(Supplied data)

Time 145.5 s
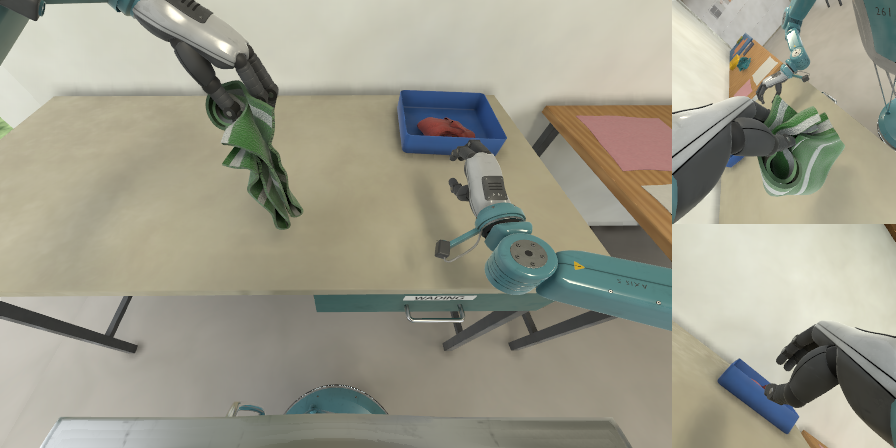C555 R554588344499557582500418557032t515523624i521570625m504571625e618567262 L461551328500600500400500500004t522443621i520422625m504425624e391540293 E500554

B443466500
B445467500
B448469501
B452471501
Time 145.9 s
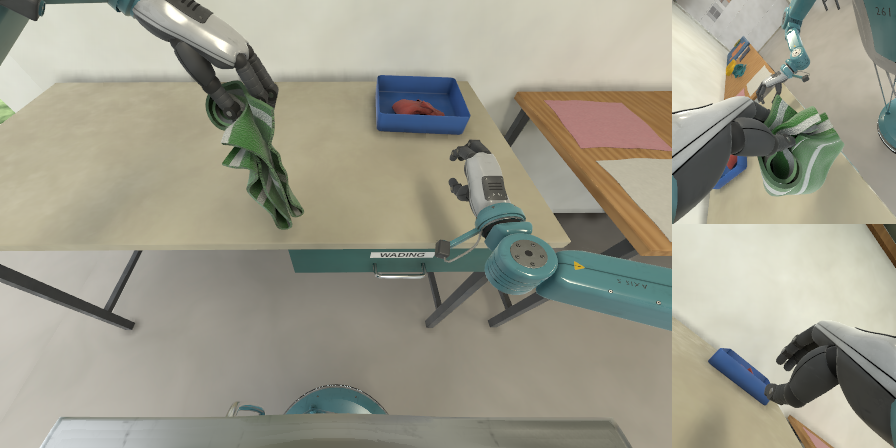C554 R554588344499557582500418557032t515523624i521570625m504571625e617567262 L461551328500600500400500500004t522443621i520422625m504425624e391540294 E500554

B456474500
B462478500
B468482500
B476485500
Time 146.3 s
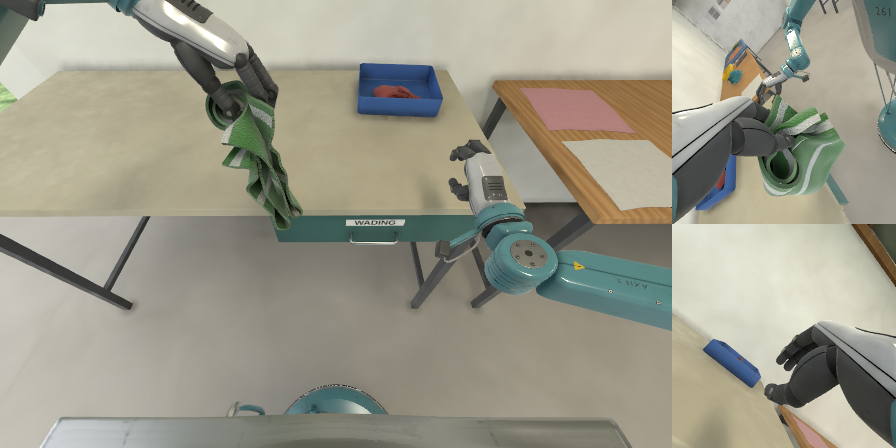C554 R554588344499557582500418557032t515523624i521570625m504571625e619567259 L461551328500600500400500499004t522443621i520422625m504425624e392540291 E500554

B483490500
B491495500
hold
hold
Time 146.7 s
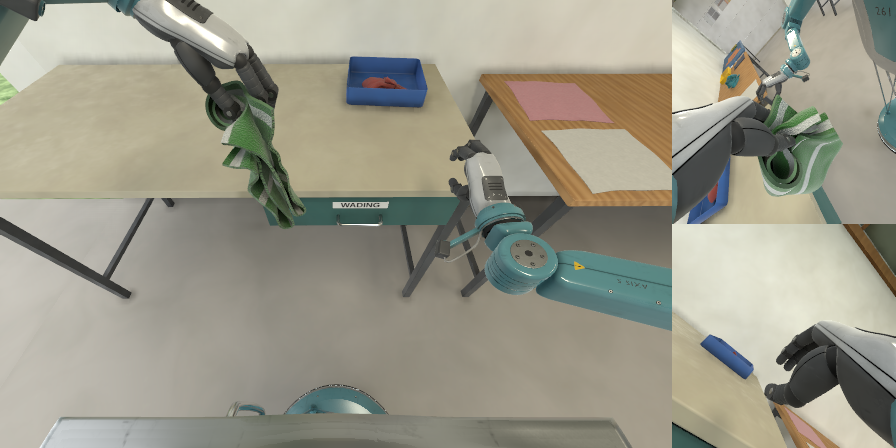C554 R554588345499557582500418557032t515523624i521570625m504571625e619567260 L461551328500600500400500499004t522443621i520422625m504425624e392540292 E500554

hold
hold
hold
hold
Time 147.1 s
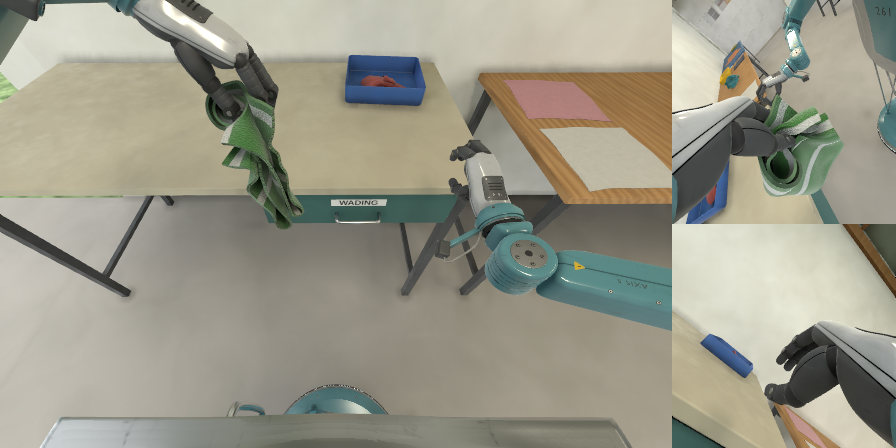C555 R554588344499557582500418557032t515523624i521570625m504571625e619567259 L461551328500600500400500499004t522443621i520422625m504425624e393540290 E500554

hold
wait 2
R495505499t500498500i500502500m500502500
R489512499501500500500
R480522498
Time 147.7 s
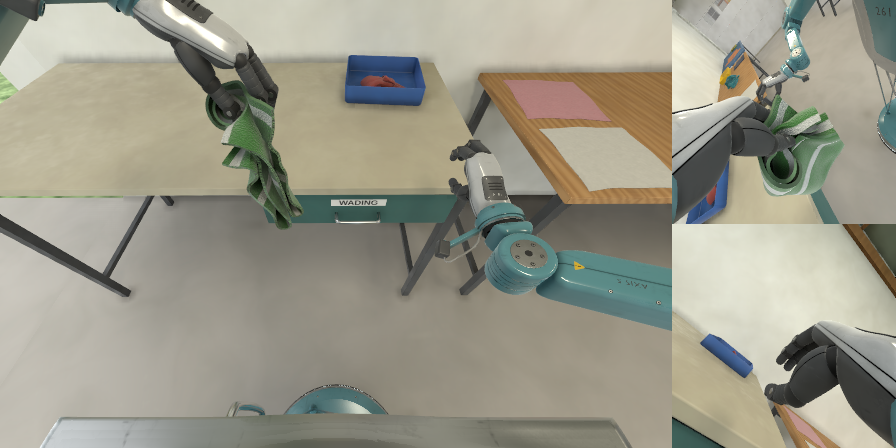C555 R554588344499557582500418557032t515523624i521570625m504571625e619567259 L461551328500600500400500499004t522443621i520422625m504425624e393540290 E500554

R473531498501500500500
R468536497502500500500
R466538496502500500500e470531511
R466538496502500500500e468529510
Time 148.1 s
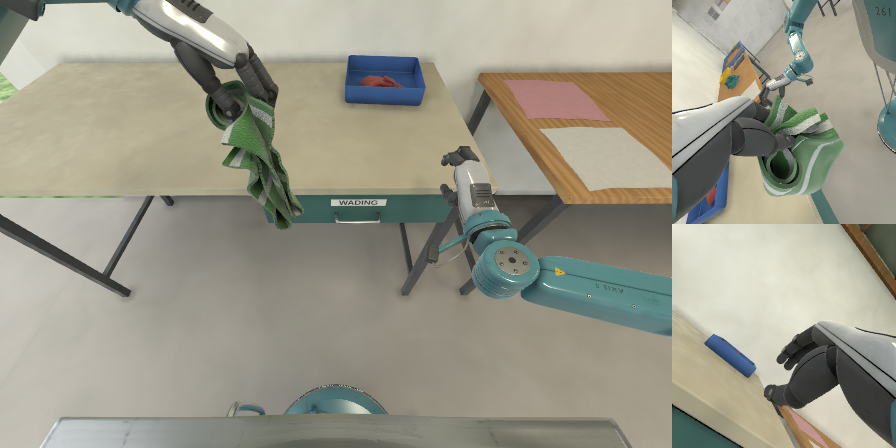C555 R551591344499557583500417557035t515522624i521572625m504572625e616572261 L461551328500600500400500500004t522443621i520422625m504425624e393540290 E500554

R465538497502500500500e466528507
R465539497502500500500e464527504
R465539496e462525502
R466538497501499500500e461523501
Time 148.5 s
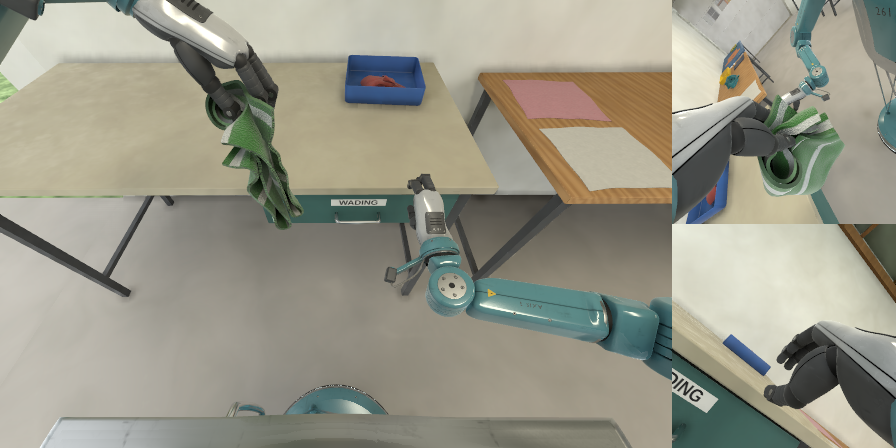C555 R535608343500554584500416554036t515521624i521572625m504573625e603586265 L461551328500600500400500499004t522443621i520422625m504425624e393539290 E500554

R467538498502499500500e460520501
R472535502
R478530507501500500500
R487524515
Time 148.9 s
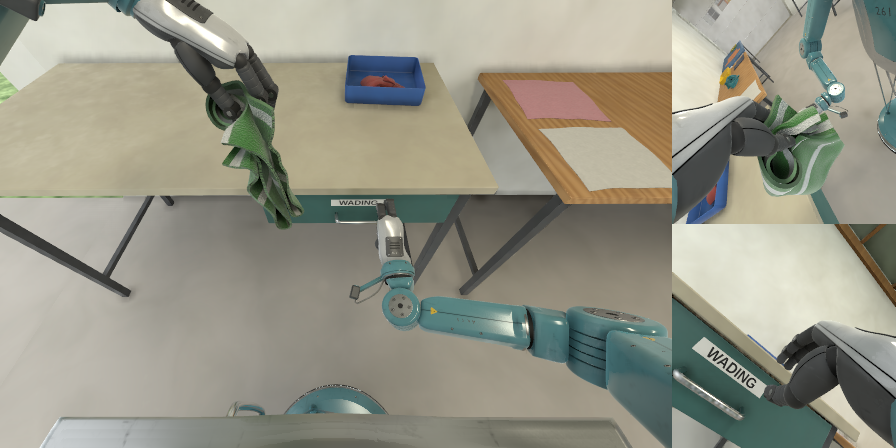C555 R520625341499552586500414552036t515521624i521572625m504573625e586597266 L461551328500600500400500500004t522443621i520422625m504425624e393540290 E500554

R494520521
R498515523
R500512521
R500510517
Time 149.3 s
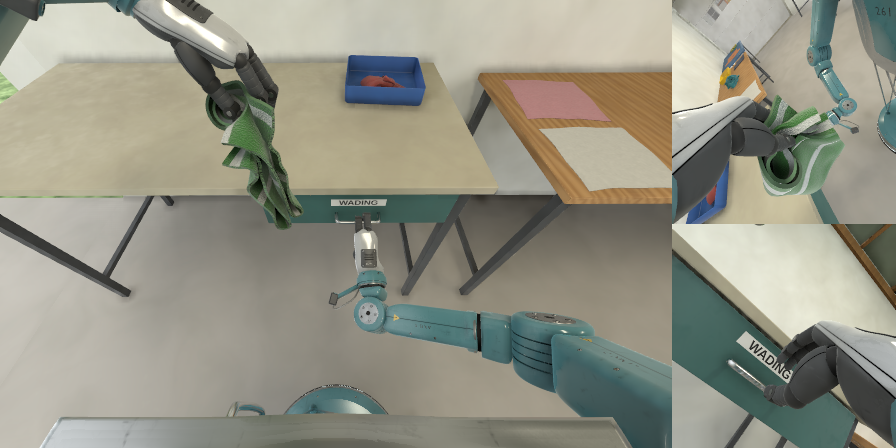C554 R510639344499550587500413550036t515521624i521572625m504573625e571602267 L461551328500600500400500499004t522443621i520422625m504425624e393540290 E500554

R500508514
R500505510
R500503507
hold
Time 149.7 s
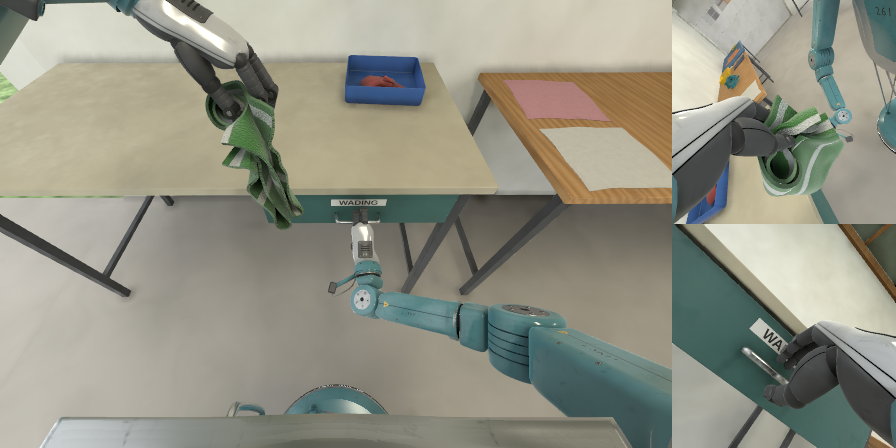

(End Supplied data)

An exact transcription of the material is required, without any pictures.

Time 145.5 s
C555 R554588344499557582500418557032t515523624i521570625m504571625e618567262 L461551328500600500400500500004t522443621i520422625m504425624e391540293 E500554

B443466500
B445467500
B448469501
B452471501
Time 145.9 s
C554 R554588344499557582500418557032t515523624i521570625m504571625e617567262 L461551328500600500400500500004t522443621i520422625m504425624e391540294 E500554

B456474500
B462478500
B468482500
B476485500
Time 146.3 s
C554 R554588344499557582500418557032t515523624i521570625m504571625e619567259 L461551328500600500400500499004t522443621i520422625m504425624e392540291 E500554

B483490500
B491495500
hold
hold
Time 146.7 s
C554 R554588345499557582500418557032t515523624i521570625m504571625e619567260 L461551328500600500400500499004t522443621i520422625m504425624e392540292 E500554

hold
hold
hold
hold
Time 147.1 s
C555 R554588344499557582500418557032t515523624i521570625m504571625e619567259 L461551328500600500400500499004t522443621i520422625m504425624e393540290 E500554

hold
wait 2
R495505499t500498500i500502500m500502500
R489512499501500500500
R480522498
Time 147.7 s
C555 R554588344499557582500418557032t515523624i521570625m504571625e619567259 L461551328500600500400500499004t522443621i520422625m504425624e393540290 E500554

R473531498501500500500
R468536497502500500500
R466538496502500500500e470531511
R466538496502500500500e468529510
Time 148.1 s
C555 R551591344499557583500417557035t515522624i521572625m504572625e616572261 L461551328500600500400500500004t522443621i520422625m504425624e393540290 E500554

R465538497502500500500e466528507
R465539497502500500500e464527504
R465539496e462525502
R466538497501499500500e461523501
Time 148.5 s
C555 R535608343500554584500416554036t515521624i521572625m504573625e603586265 L461551328500600500400500499004t522443621i520422625m504425624e393539290 E500554

R467538498502499500500e460520501
R472535502
R478530507501500500500
R487524515
Time 148.9 s
C555 R520625341499552586500414552036t515521624i521572625m504573625e586597266 L461551328500600500400500500004t522443621i520422625m504425624e393540290 E500554

R494520521
R498515523
R500512521
R500510517
Time 149.3 s
C554 R510639344499550587500413550036t515521624i521572625m504573625e571602267 L461551328500600500400500499004t522443621i520422625m504425624e393540290 E500554

R500508514
R500505510
R500503507
hold
Time 149.7 s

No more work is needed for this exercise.